The SPS Agreement allows measures to be based either on risk assessment or on international standards. It specifically identifies the sources for such international standards. The Codex Alimentarius is responsible for human health and food safety, the Office International des Epizooties (OIE) addresses animal health, and the International Plant Protection Convention (IPPC) is the organization named as the source of international standards for phytosanitary measures.

The IPPC
The IPPC was first adopted in 1951 but the establishment of the SPS Agreement in 1994 placed new expectations on the IPPC which were not envisaged in the original convention. After 1994, a series of consultations took place involving contracting parties to the Convention, regional plant protection organizations and FAO. The result was the formation of a Secretariat and Commission, the launching of a programme of standard-setting, and amendments to the IPPC to reflect modern practices and the new role of the IPPC in standard-setting.

The IPPC has the aim of establishing three levels of standards: reference standards, concept standards and specific standards. The Interim Commission on Phytosanitary Measures, the new governing body for the IPPC, identifies the topics and priorities for standard-setting and agrees on their adoption. The IPPC Secretariat coordinates their elaboration. International standards for phytosanitary measures (ISPMs) that have been adopted under the IPPC include: Principles of plant quarantine as related to international trade, Guidelines for pest risk analysis, Glossary of Phytosanitary Terms, and Requirements for the establishment of pest free areas.

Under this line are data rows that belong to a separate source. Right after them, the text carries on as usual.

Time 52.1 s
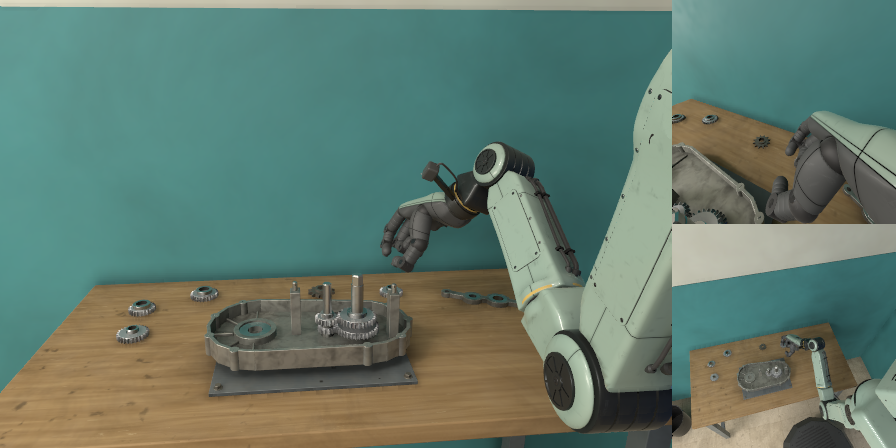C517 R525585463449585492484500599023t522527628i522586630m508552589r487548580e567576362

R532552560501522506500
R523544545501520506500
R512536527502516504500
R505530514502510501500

A number of other standards have been adopted or are under development.

ISPMs address important phytosanitary concepts, elements of phytosanitary systems, and specific phytosanitary measures. They provide valuable guidance for the development of appropriate harmonized systems and also for evaluating the systems and measures of others. Relatively recent standards, such as Guidelines for surveillance and Export certification systems, provide increasingly greater detail related to the design and implementation of phytosanitary systems. Standards with even greater specificity deal with particular commodities, procedures or pests, such as, for example, ISPMs under development for phytosanitary certificates, surveillance for citrus canker, and wood packing material.

The standards serve not only as models for developing measures, but also as reference points for evaluating or challenging measures. They offer conceptual, technical, and policy guidance. By using standards for designing and implementing phytosanitary systems, countries reduce the level of analytical resources needed, can expect to withstand the scrutiny of trading partners and meet their obligations under the IPPC and the SPS Agreement.

As additional standards are added and more and greater detail is agreed upon, the standards will become increasingly more valuable. However, the Convention and its ISPMs already provide significant guidance to national plant protection organizations, particularly, but not exclusively, where pest management systems and regulatory decision-making affect trade.

References

WTO. 1994. Agreement on the Application of Sanitary and Phytosanitary Measures, World Trade Organization, Geneva.

IPPC. 1992. International Plant Protection Convention, FAO, Rome.

IPPC. 1997. New Revised Text of the International Plant Protection Convention, FAO, Rome.